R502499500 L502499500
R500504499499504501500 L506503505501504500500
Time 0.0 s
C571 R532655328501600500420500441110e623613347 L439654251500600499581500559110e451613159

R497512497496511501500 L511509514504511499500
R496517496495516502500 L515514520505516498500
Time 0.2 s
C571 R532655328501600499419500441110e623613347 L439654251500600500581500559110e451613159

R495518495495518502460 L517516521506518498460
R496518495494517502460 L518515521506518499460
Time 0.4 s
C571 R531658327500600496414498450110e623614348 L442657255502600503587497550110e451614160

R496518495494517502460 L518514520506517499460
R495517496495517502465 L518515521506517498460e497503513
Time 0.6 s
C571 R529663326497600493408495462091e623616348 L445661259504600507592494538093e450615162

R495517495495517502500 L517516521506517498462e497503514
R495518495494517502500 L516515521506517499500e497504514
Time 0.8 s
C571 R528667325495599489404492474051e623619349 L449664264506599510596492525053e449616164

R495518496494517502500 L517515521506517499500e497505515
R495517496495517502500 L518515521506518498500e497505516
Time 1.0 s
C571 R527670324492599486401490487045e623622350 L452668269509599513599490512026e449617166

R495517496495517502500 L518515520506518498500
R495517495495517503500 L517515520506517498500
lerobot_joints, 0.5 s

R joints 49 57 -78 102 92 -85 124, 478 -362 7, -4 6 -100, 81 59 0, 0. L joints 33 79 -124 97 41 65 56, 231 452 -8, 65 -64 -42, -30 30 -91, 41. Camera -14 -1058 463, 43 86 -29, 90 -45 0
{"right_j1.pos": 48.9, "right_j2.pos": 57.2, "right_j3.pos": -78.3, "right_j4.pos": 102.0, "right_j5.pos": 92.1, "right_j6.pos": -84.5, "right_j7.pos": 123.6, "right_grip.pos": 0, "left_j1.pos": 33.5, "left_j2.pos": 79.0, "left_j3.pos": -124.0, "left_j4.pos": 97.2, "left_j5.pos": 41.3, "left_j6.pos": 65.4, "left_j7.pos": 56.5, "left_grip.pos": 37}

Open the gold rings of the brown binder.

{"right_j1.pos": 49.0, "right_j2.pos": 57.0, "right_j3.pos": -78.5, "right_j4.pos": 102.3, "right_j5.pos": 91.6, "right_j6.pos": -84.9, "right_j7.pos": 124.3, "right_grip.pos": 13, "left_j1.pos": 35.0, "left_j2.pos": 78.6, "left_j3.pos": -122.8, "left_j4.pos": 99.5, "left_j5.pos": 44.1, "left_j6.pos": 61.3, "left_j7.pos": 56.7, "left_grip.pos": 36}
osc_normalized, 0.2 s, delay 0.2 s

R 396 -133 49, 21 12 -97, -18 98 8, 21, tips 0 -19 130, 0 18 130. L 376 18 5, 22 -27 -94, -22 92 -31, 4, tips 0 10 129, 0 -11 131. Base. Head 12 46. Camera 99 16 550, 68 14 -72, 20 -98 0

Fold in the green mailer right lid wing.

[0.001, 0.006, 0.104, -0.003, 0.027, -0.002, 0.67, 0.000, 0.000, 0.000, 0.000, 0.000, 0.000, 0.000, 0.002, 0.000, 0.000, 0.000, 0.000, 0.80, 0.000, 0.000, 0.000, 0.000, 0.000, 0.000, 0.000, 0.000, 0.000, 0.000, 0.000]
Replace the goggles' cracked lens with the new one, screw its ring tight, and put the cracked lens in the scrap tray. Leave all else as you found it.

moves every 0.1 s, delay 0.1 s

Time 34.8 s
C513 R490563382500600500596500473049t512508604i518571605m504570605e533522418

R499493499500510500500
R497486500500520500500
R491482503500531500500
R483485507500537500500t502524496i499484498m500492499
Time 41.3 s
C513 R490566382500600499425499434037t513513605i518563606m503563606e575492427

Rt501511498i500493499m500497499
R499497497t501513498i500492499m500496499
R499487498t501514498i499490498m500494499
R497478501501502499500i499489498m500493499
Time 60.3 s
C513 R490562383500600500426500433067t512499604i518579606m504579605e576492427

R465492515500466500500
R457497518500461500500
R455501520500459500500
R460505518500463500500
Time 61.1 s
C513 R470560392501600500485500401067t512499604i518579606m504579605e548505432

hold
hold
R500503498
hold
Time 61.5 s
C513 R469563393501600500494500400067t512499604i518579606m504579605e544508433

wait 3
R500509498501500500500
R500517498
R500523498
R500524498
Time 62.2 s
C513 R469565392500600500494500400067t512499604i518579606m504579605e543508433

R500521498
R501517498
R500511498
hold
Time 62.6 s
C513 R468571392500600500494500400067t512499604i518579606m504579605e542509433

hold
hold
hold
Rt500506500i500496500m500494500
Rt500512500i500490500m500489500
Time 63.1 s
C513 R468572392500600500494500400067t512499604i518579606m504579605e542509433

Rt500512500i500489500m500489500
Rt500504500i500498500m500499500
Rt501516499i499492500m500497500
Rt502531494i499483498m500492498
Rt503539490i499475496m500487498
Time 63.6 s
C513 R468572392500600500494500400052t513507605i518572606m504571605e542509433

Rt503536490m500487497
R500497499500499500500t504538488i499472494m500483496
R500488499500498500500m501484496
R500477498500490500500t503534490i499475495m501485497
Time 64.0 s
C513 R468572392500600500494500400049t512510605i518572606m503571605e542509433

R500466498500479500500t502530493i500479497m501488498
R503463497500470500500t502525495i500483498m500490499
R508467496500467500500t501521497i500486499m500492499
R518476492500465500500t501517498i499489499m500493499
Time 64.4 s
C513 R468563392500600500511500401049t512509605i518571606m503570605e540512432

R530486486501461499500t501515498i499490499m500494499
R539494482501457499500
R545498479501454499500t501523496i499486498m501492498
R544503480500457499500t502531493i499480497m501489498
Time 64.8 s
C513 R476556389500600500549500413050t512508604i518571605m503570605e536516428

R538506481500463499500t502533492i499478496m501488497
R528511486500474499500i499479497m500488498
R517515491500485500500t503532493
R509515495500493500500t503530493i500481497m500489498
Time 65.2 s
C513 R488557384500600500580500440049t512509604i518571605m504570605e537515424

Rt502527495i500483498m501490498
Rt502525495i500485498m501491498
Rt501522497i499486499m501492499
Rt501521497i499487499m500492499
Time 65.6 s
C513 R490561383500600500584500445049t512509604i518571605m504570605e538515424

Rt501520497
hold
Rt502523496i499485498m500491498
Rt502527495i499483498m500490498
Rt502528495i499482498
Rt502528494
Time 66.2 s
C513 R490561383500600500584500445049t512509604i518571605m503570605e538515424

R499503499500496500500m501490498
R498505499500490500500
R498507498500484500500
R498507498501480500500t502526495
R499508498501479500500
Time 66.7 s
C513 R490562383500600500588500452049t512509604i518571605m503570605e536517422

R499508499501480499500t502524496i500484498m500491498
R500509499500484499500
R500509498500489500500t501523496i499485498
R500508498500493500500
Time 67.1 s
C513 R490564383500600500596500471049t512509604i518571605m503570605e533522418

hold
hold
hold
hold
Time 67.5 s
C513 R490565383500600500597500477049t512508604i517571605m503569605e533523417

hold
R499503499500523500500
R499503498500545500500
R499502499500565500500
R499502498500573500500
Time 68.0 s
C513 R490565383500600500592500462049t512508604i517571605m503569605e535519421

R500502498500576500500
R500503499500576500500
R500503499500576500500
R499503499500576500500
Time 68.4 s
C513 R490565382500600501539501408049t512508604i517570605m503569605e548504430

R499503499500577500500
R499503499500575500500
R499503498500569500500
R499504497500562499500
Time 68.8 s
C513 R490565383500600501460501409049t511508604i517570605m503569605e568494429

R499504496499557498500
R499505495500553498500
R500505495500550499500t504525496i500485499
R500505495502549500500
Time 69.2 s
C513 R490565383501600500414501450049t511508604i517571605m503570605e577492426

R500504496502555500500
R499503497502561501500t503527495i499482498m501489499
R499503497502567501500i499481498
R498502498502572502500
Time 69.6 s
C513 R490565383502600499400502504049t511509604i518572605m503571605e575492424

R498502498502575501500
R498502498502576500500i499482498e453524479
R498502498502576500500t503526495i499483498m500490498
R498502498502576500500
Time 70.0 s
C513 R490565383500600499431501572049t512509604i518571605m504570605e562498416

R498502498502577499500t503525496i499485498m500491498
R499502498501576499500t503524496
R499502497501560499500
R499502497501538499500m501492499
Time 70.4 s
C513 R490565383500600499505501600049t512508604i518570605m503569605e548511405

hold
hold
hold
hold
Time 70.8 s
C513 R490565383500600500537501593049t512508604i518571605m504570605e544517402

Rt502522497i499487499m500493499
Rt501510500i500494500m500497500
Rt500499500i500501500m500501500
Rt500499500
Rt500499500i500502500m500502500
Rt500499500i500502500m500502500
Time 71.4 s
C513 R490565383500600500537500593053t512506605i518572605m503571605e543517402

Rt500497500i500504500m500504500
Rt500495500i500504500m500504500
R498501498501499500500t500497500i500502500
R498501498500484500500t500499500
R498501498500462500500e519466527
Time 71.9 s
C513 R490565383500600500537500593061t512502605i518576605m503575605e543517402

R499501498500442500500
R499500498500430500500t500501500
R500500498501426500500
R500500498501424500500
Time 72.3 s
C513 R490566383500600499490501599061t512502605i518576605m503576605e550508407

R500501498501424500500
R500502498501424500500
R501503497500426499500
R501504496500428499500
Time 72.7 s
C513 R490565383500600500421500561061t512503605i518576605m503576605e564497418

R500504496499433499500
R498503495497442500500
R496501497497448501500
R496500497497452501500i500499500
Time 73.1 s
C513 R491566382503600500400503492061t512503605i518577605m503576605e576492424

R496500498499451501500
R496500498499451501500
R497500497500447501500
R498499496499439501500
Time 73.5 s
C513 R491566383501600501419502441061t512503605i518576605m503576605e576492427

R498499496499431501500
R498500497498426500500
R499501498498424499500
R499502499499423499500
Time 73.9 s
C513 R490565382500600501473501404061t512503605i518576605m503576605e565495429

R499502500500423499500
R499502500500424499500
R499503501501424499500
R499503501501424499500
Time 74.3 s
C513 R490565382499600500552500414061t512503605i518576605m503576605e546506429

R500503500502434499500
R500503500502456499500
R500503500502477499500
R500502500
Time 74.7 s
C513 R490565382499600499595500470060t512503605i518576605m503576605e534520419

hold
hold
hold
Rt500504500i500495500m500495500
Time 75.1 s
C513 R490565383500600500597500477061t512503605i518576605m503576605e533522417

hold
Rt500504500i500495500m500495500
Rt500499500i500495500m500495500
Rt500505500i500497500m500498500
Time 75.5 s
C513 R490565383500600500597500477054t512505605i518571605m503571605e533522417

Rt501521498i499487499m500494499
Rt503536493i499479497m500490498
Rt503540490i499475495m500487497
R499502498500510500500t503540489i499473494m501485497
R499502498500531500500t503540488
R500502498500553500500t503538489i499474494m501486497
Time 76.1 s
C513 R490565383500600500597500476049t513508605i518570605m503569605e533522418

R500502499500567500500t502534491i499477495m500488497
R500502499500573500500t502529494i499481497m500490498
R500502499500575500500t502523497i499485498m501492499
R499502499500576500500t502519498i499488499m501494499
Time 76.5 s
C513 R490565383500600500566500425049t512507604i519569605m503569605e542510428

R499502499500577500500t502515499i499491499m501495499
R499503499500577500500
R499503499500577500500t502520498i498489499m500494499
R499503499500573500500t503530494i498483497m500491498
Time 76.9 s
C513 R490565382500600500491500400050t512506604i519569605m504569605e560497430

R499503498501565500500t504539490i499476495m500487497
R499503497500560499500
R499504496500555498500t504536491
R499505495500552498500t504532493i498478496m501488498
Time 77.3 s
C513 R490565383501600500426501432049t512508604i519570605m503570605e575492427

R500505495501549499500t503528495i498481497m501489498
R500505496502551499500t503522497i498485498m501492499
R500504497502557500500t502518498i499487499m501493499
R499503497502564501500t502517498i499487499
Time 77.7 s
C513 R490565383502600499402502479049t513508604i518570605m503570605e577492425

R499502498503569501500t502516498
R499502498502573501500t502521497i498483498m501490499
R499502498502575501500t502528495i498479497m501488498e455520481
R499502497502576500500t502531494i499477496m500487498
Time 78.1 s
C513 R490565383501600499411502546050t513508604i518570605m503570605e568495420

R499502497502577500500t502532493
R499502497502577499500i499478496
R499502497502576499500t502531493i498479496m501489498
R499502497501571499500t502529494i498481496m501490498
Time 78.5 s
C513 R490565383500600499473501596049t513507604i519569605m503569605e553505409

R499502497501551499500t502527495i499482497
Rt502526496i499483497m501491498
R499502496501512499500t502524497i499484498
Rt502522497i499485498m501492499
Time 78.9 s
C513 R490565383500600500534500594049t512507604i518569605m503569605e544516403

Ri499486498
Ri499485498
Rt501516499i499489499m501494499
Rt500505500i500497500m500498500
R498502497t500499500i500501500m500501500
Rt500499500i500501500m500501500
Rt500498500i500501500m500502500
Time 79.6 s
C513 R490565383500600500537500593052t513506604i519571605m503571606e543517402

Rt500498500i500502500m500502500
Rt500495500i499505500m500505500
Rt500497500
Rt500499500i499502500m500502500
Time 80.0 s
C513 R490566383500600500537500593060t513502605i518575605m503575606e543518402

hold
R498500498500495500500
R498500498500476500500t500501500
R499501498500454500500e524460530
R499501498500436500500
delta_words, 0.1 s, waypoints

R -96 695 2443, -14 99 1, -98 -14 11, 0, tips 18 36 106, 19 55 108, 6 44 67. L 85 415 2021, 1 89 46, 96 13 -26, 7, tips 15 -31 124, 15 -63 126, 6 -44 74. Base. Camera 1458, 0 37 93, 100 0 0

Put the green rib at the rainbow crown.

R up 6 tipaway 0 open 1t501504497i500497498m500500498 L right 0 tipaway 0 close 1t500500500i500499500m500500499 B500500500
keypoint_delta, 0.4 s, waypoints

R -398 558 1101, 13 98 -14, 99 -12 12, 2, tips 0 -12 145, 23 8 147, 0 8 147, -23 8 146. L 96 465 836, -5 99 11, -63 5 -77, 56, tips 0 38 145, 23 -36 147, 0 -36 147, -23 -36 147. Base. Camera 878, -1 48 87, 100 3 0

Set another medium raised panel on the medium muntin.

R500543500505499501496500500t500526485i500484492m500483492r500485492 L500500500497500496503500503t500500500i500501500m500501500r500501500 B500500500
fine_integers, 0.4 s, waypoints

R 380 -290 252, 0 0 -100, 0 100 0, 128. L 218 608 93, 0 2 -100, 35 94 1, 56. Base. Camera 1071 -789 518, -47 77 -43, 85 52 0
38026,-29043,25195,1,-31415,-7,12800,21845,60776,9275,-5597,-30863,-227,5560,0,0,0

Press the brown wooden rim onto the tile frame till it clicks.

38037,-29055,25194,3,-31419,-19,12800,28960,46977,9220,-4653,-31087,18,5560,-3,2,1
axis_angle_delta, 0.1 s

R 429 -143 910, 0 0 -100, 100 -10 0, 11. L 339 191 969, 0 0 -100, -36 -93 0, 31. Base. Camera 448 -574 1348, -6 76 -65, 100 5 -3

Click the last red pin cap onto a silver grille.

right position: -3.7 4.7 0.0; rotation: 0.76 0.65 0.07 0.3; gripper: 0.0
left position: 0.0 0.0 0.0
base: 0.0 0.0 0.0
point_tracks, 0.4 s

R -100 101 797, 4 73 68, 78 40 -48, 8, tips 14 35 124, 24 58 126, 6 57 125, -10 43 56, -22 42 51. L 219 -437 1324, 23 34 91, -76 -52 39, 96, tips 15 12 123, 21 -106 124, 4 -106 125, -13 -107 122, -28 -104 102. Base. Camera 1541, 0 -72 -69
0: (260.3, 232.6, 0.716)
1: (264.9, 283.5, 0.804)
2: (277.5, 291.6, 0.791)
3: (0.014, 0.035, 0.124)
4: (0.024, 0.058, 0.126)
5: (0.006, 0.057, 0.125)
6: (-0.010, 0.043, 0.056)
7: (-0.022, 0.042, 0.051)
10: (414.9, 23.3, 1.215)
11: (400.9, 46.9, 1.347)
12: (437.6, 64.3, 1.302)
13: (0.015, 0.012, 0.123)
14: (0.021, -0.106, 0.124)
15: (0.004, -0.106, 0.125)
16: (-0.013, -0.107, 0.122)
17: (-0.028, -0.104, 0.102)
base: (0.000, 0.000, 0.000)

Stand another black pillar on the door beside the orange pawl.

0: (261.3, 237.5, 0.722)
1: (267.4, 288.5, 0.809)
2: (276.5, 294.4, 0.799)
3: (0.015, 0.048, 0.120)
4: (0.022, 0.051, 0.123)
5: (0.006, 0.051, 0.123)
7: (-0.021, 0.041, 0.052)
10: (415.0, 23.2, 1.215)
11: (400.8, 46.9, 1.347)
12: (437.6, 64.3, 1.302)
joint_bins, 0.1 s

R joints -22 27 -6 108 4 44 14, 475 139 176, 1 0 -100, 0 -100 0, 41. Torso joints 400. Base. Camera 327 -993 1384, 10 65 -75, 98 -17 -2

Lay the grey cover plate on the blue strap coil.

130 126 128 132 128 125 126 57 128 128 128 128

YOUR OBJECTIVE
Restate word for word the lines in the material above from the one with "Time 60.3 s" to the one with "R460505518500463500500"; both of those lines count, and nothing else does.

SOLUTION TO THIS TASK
Time 60.3 s
C513 R490562383500600500426500433067t512499604i518579606m504579605e576492427

R465492515500466500500
R457497518500461500500
R455501520500459500500
R460505518500463500500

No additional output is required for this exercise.